LaSalle Corrections operates the detention center and allegedly oversaw a facility that targeted detainees with heavy menstrual cycles and abdominal pain with hysterectomies. But Wooten argued in the complaint, “[E]verybody’s uterus cannot be that bad.”


Immigrant rights activists told The Lighthouse they are outraged the immigration system under President Trump has decayed to a standard that could potentially allow this kind of abuse.


“Time and time again, I am horrified at the blatant abuse of human rights in modern day America,” said Tahmina Watson, an immigration attorney at Watson Immigration Law, in Seattle. “These allegations expose the inhumane nature of our immigration detention system, which has long needed oversight and reform.”

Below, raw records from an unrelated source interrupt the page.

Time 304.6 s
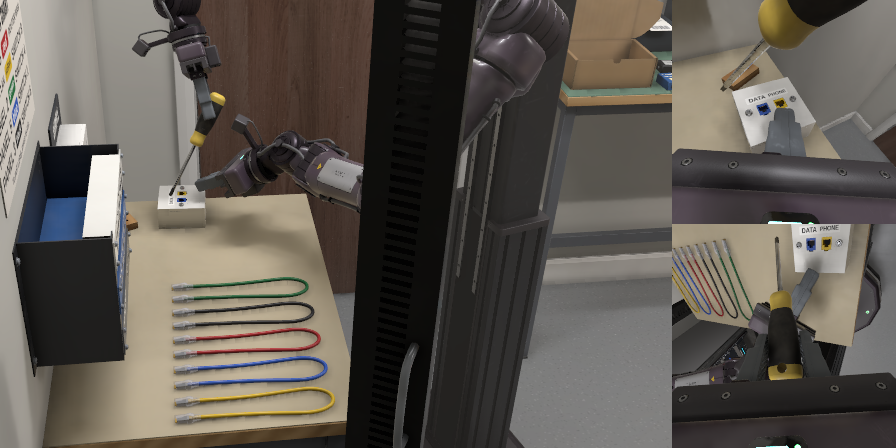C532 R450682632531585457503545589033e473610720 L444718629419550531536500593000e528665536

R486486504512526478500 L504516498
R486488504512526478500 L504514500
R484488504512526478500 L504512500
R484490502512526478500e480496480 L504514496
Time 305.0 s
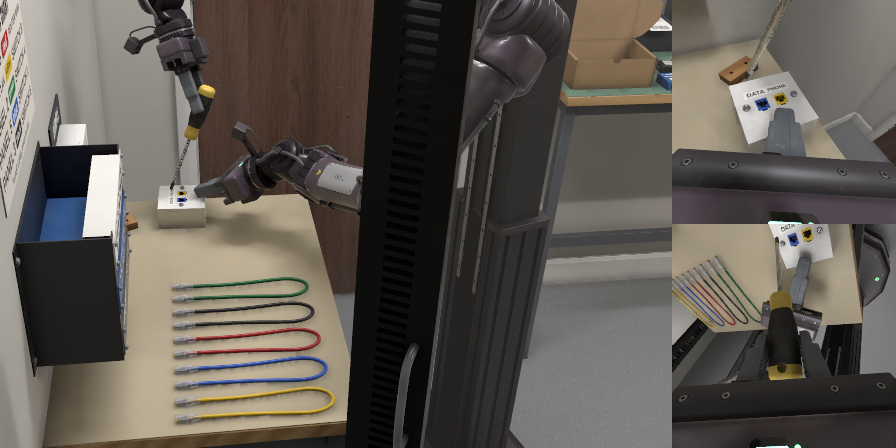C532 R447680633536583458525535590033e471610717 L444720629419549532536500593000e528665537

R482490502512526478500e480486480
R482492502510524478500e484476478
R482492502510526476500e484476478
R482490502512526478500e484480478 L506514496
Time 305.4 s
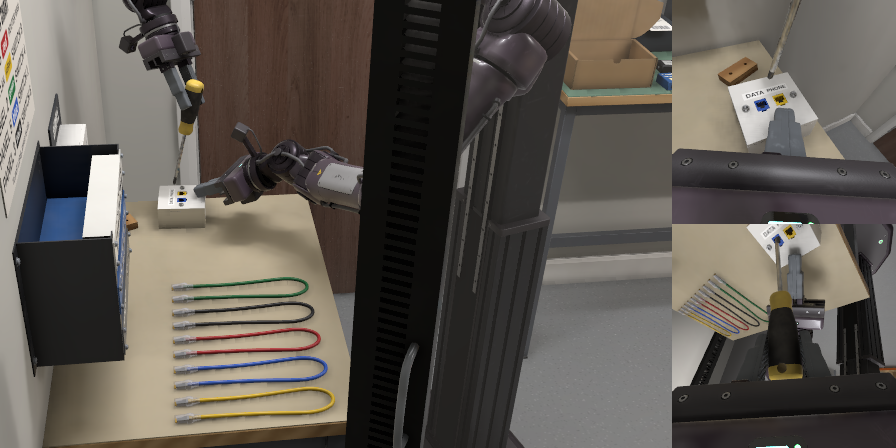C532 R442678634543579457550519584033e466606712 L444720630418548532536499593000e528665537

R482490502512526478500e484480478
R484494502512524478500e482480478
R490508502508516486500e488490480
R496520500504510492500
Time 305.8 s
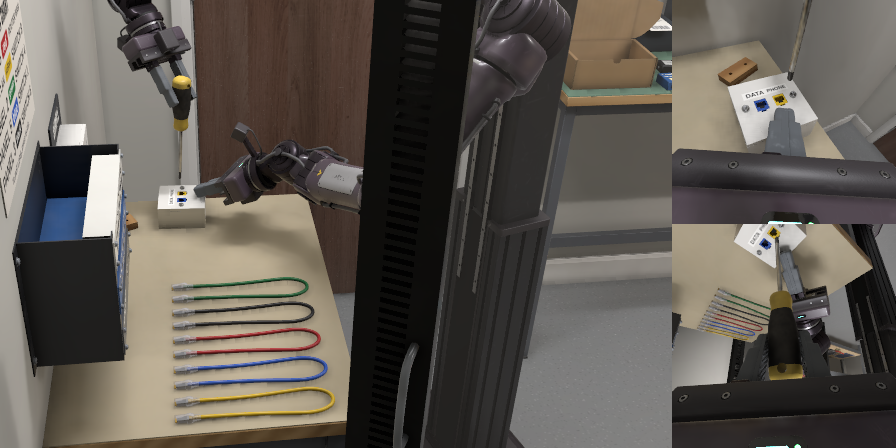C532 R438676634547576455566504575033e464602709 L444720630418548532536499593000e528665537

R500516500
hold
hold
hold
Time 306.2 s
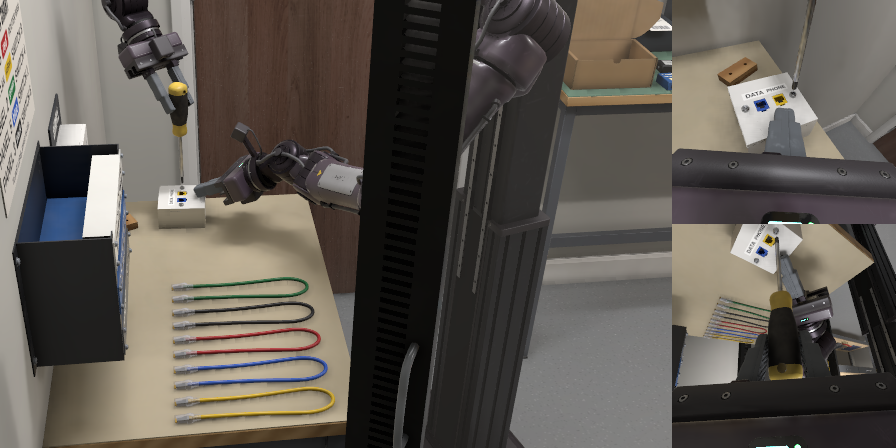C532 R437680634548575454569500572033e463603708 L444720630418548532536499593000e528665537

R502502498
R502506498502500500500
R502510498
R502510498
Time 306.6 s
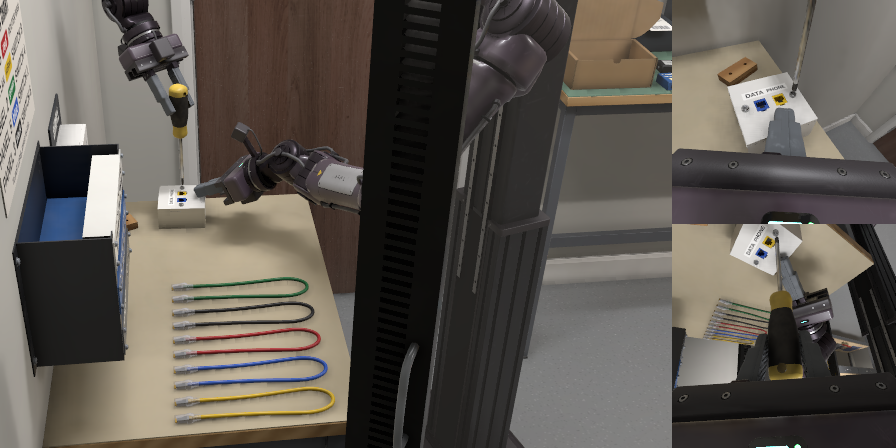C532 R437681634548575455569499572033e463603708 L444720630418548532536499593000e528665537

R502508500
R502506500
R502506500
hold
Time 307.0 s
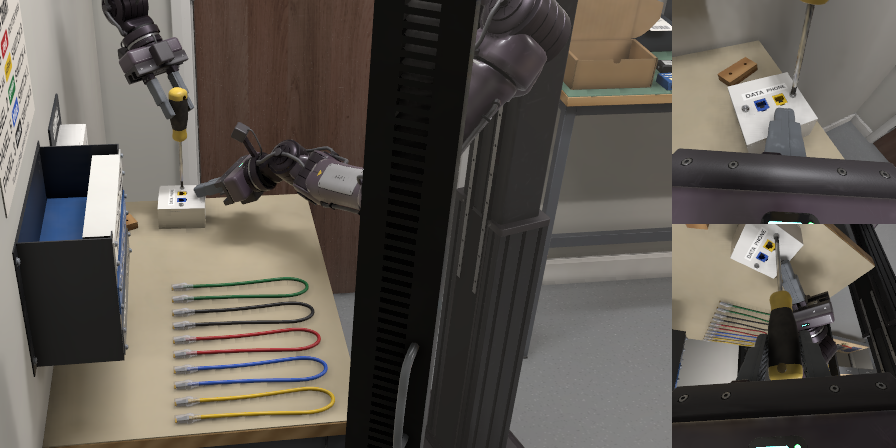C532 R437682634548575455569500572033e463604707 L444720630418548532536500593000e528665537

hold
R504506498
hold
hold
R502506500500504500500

The Personal is Political – Gender, Race, and Class
credit, Oakland Museum of California

Project South, Georgia Detention Watch, Georgia Latino Alliance for Human Rights, and South Georgia Immigrant Support Network filed an official complaint against the detention center with the Office of the Inspector General for the Department of Homeland Security. The complaint covers numerous health violations at the facility, including its nearly nonexistent COVID-19 prevention policy. The same company, while eager to inflict sterilization procedures upon women, was stingy with COVID-19 tests, Wooten said. She said she directly witnessed facility leaders refusing to administer tests for the deadly coronavirus.

The report, if true, would not be the first time that people in power wielded the right of reproduction over the powerless in the United States. In fact, the U.S. shares a eugenics history with Nazi Germany in the years leading up to World War II and even continued the practice up into the modern day.


Charles Darwin’s half-cousin Francis Galton devised the term “eugenics” as a pop-culture way to root out low-intelligence and other characteristics deemed unlikeable. Naturally, the idea took off among white people, and soon both the U.S. and Germany were leading the race to make humans a homogenous, cookie-cutter wave of sameness. “Scientific American” praised the effort at the time, and the American Museum of Natural History hosted conferences on the practice, according to the New Yorker. Theodore Roosevelt, inventor Alexander Graham Bell and millionaire John D. Rockefeller, Jr., all supported eugenics.


With popular opinion on their side, states like Virginia passed laws permitting eugenic sterilization in the early 20th century, and allowed doctors to institutionalize “undesirables,” sterilize them and then release them back into their communities. Coerced sterilization is still possible today, with critics claiming California prisons authorized the sterilization of nearly 150 female inmates between 2006 and 2010, and that the state paid doctors $147,460 to perform tubal ligations that former inmates say they didn’t want.


Southern states, of course, embraced the tactic throughout the last century and allowed medical students to practice hysterectomies upon unknowing Black women. The practice was so widespread it came to be known as “Mississippi appendectomies.” North Carolina’s own eugenics program targeted unwitting girls as young as 9 years old.


The nation was no less merciful to its Native American population, with U.S. doctors sterilizing Native Americans all the way up until the 1980s. Many of these procedures took the guise of clandestine appendectomies. Allegedly, up to 25-50 percent of Native American women were sterilized between 1970 and 1976 alone.


The allegations against ICDC come as no surprise to Project South Staff Attorney Priyanka Bhatt. Bhatt said an investigation into the facility is long overdue.


“For years, advocates in Georgia have raised red flags about the human rights violations occurring inside the Irwin County Detention Center. Ms. Wooten’s whistleblowing disclosures confirm what detained immigrants have been reporting for years: gross disregard for health and safety standards, lack of medical care, and unsanitary living conditions at Irwin.”